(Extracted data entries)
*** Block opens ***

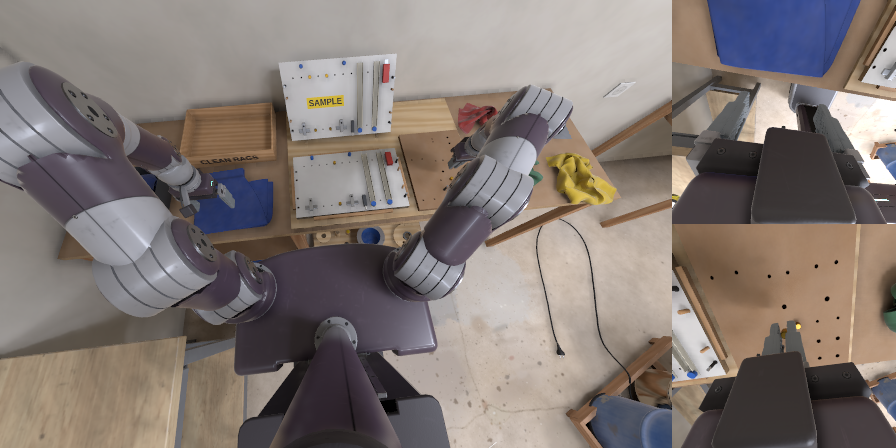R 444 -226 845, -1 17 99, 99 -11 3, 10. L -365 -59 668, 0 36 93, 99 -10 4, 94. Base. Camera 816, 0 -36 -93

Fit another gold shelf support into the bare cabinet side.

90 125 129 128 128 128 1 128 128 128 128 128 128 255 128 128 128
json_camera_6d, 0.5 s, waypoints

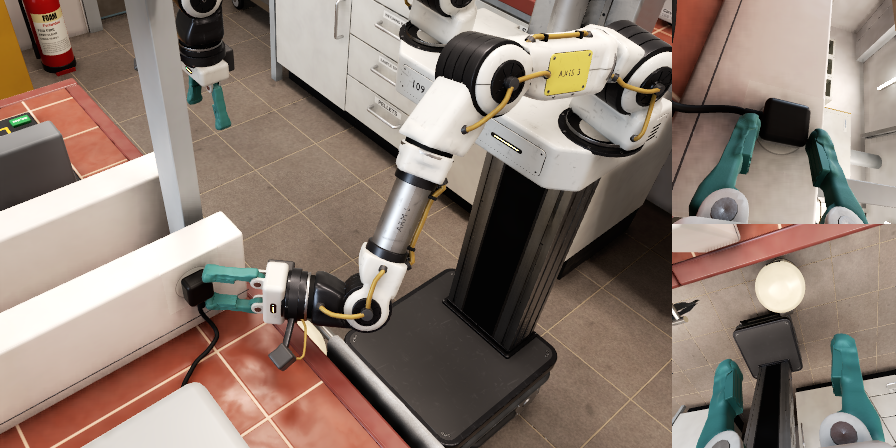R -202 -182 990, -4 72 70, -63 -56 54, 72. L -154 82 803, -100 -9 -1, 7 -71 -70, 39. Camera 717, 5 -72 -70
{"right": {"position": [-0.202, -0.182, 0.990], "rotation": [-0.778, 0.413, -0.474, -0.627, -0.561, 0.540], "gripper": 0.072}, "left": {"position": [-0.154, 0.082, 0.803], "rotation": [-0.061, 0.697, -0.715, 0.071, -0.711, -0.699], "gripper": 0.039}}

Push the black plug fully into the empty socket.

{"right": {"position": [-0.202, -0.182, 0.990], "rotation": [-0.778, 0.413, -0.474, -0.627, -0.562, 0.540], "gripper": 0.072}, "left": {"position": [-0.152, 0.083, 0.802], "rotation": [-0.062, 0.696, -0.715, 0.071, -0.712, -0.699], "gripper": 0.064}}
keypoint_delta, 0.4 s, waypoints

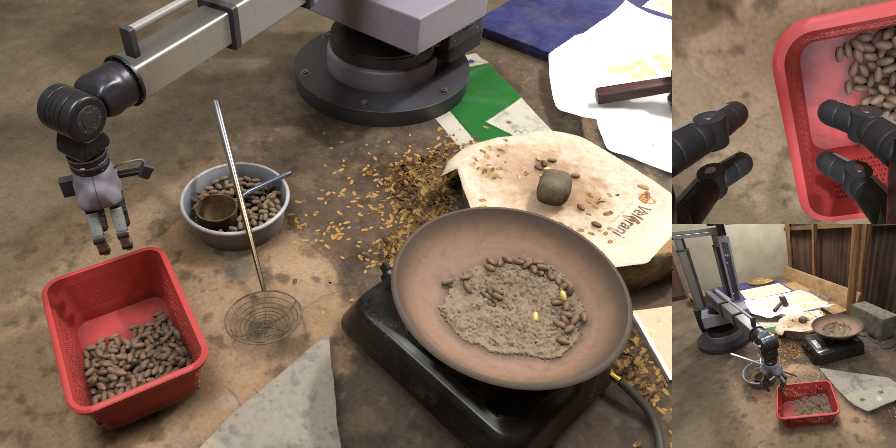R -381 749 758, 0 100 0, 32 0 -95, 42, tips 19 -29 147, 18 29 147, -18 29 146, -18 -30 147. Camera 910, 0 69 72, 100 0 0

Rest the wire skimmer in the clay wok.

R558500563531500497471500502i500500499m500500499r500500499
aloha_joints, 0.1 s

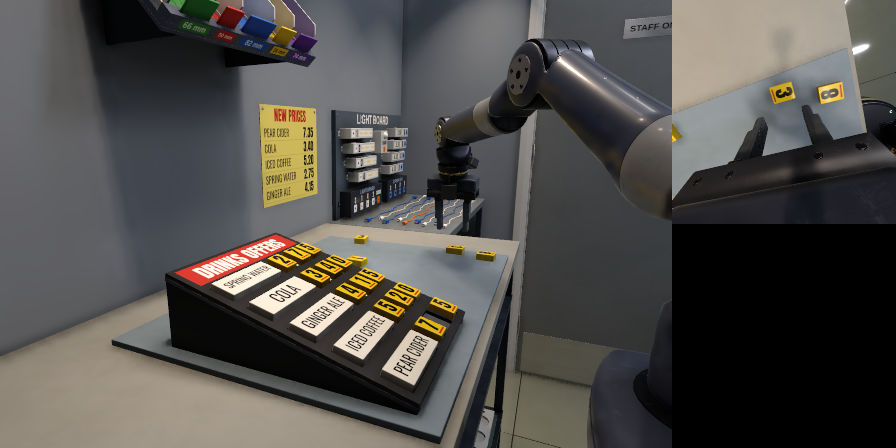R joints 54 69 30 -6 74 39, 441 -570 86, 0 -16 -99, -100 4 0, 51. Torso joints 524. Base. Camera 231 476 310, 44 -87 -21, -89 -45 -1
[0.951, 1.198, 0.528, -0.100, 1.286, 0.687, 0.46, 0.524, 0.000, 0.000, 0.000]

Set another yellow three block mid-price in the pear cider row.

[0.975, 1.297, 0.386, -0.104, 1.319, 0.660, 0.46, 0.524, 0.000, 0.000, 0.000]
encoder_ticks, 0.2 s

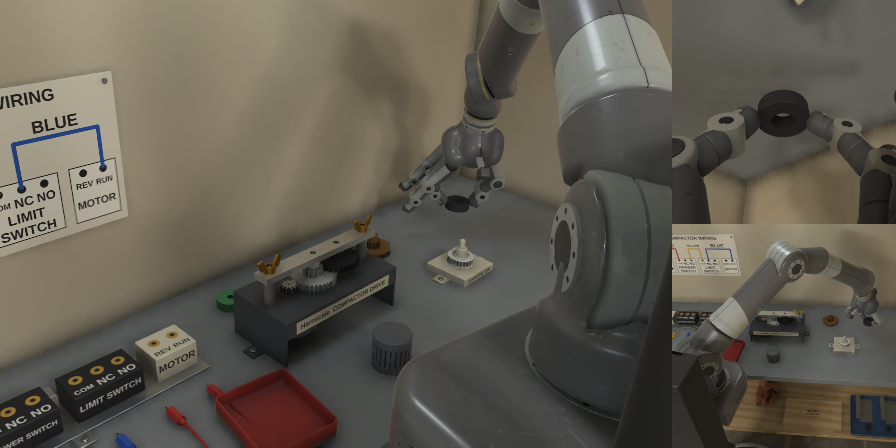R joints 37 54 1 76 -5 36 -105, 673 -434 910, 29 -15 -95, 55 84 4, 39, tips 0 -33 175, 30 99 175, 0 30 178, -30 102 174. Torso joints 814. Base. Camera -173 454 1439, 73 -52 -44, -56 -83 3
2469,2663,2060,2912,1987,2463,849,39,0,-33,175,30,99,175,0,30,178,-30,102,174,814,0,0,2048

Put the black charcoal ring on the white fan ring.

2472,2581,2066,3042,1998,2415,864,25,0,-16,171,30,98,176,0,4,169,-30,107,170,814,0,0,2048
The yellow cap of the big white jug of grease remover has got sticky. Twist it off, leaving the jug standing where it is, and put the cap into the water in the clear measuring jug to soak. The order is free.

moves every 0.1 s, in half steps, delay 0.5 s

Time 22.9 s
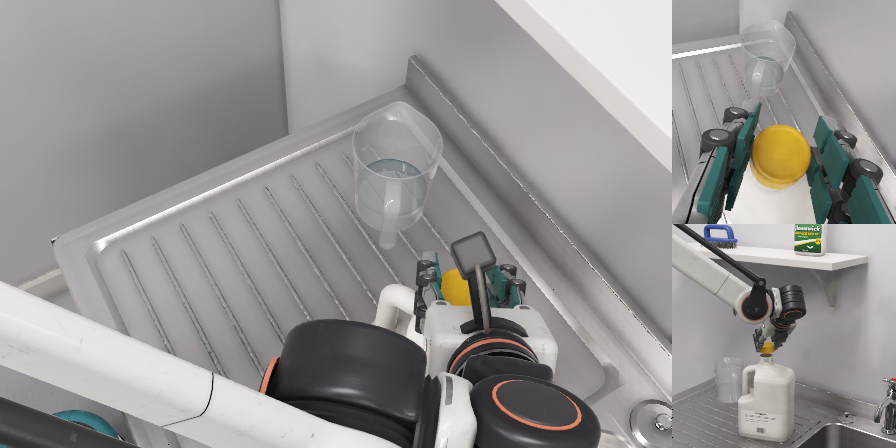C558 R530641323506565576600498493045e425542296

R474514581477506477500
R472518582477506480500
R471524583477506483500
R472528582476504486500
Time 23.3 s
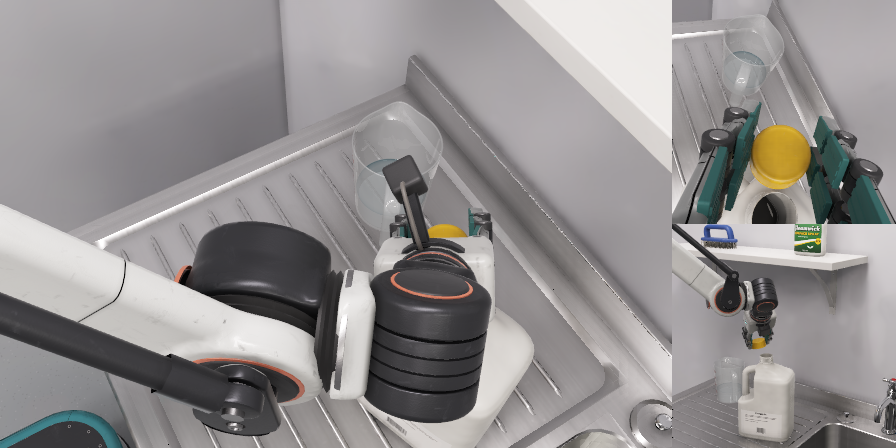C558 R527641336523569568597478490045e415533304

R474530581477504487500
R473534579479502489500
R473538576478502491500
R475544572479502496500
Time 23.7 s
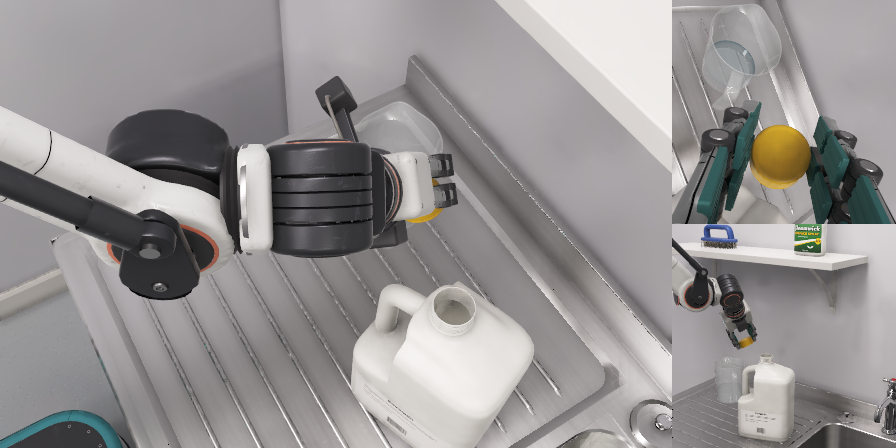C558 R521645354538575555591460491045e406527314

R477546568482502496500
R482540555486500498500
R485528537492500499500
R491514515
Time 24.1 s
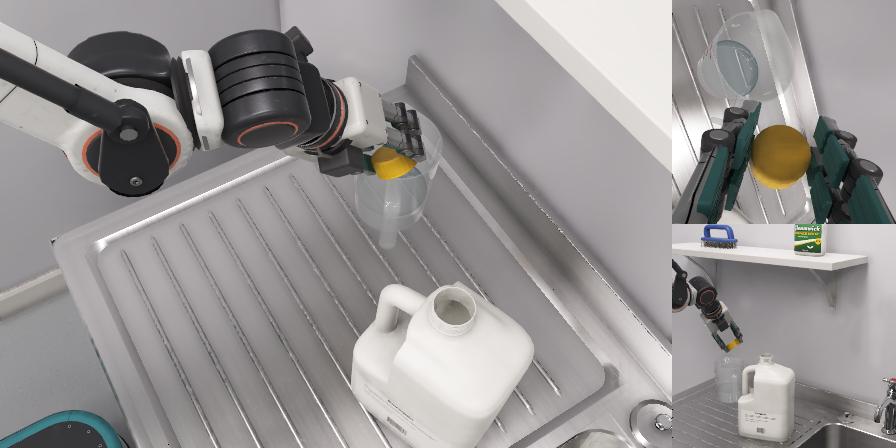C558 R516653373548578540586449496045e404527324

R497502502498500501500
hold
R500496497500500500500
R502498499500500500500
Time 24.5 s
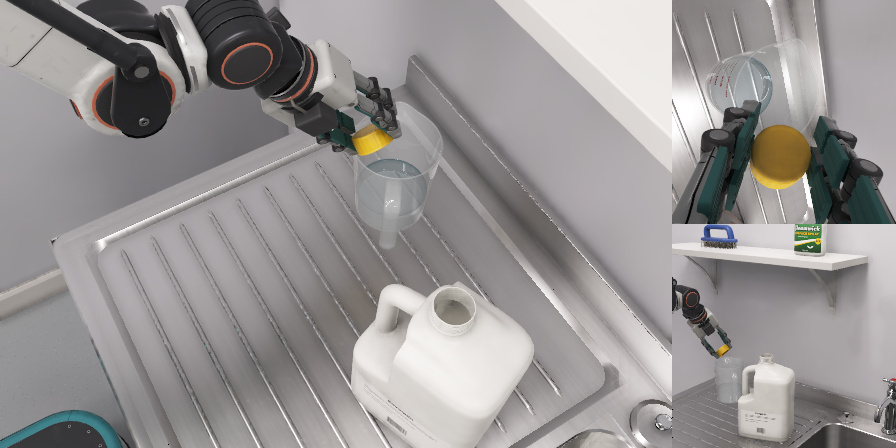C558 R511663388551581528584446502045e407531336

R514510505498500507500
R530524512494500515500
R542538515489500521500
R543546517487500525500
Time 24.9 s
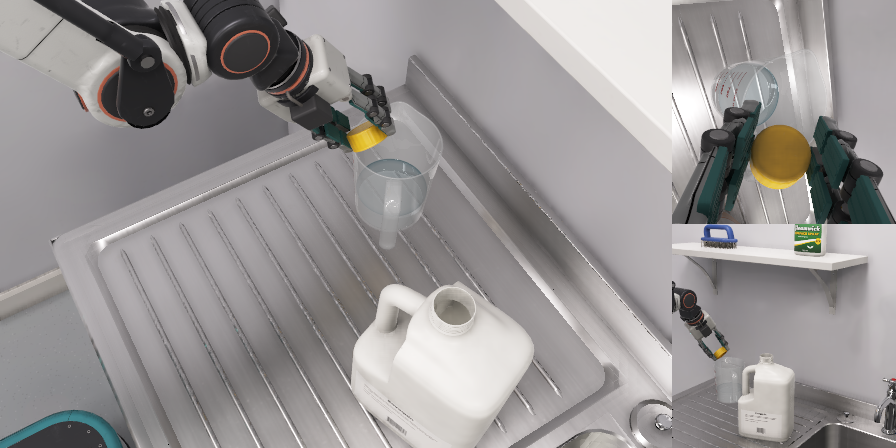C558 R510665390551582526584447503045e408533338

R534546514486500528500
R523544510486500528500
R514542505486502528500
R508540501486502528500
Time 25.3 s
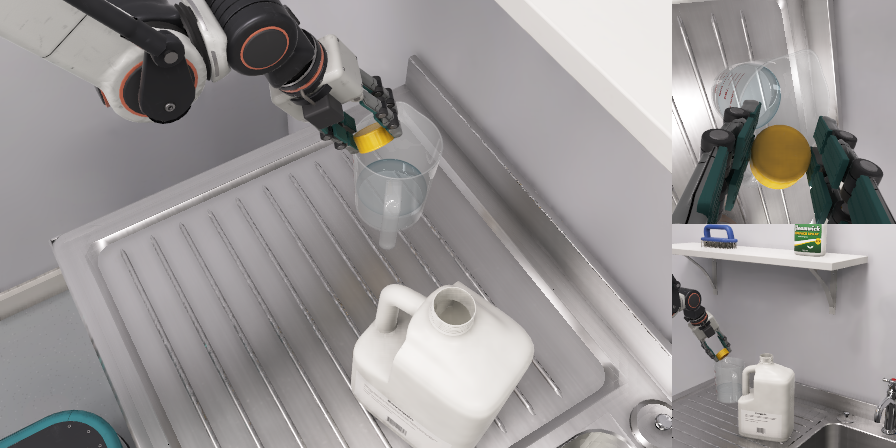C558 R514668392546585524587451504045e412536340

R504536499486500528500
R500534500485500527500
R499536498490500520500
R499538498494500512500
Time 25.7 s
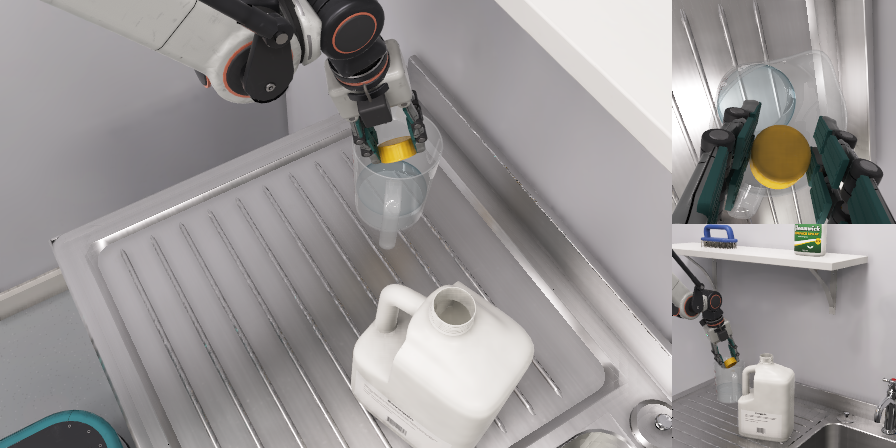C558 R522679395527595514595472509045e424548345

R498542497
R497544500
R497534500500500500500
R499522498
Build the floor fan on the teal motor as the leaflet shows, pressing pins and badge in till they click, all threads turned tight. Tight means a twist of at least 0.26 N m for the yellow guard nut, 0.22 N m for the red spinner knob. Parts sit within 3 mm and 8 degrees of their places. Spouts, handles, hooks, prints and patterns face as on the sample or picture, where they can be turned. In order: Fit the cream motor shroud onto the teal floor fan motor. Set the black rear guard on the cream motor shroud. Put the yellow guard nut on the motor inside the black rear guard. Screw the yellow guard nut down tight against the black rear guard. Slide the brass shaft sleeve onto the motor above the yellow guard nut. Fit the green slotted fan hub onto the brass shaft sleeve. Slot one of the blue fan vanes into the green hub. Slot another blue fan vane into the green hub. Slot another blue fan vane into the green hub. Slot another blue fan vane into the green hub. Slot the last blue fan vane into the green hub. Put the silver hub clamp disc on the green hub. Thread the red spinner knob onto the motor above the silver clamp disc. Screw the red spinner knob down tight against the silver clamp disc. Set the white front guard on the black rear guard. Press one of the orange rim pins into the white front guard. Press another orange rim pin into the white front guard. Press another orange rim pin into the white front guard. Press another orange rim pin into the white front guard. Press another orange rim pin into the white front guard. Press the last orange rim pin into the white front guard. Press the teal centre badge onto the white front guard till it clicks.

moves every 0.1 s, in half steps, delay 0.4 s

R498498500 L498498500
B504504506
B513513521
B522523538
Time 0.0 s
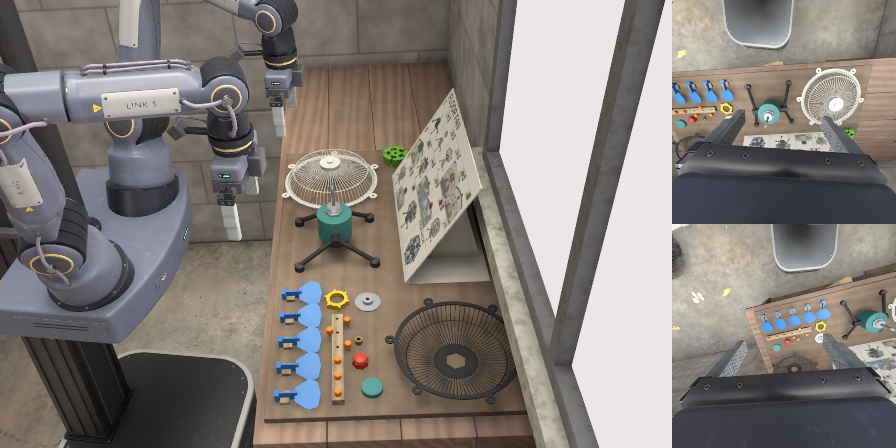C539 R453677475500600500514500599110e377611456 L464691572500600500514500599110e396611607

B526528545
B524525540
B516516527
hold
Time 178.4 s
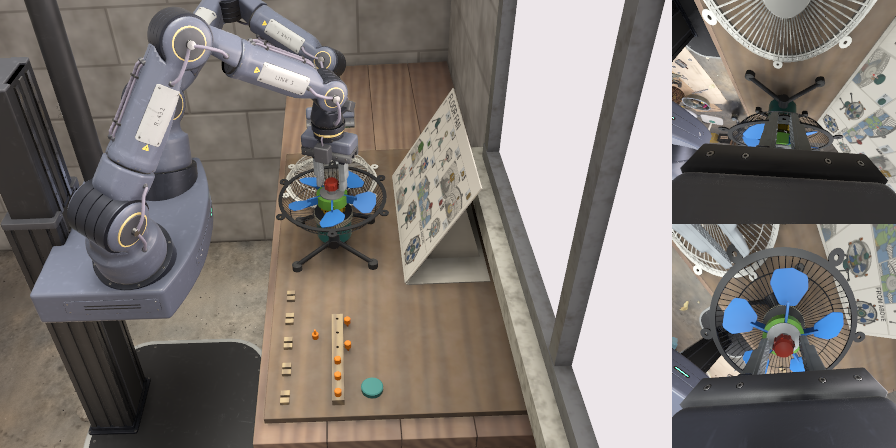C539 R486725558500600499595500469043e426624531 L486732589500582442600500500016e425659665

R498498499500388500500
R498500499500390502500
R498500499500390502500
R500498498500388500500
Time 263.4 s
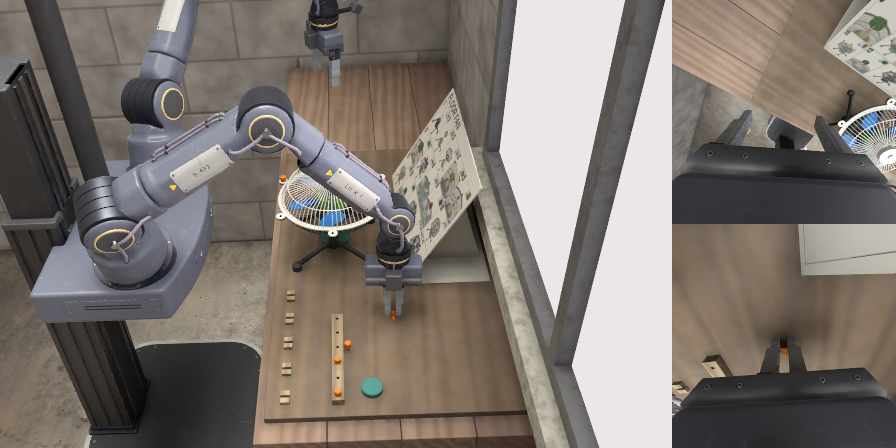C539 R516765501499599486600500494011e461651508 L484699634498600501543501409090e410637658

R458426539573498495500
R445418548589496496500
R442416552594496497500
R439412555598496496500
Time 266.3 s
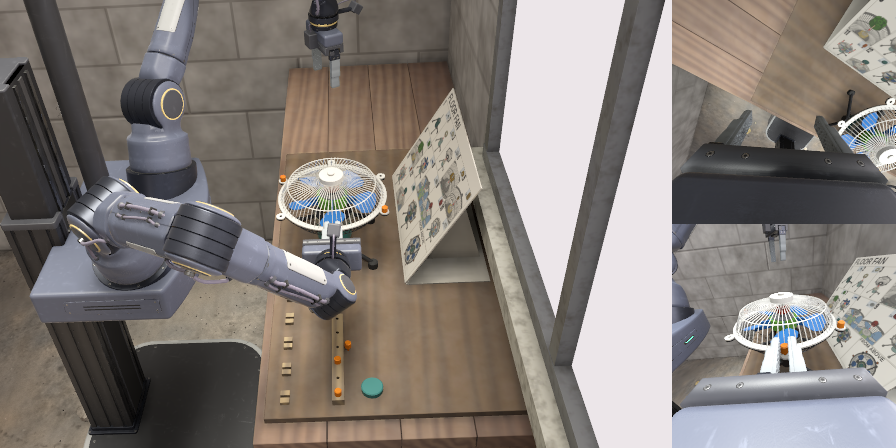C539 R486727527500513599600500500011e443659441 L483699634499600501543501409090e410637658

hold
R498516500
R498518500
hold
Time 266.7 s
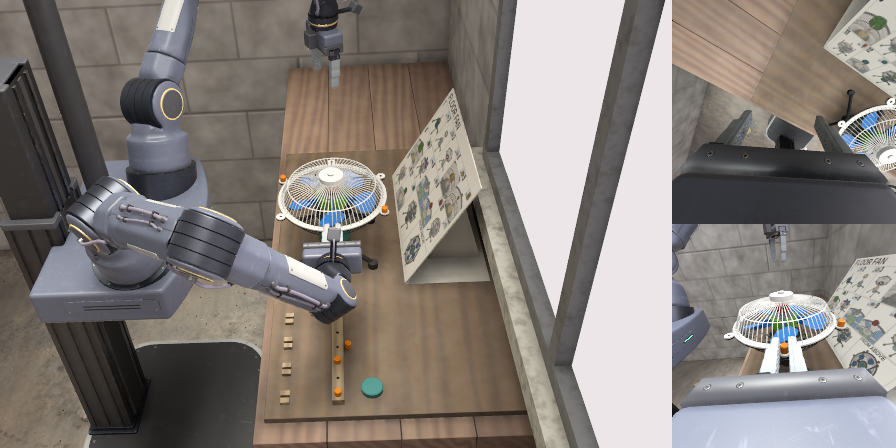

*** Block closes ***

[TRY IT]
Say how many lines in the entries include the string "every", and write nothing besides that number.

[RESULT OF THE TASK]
2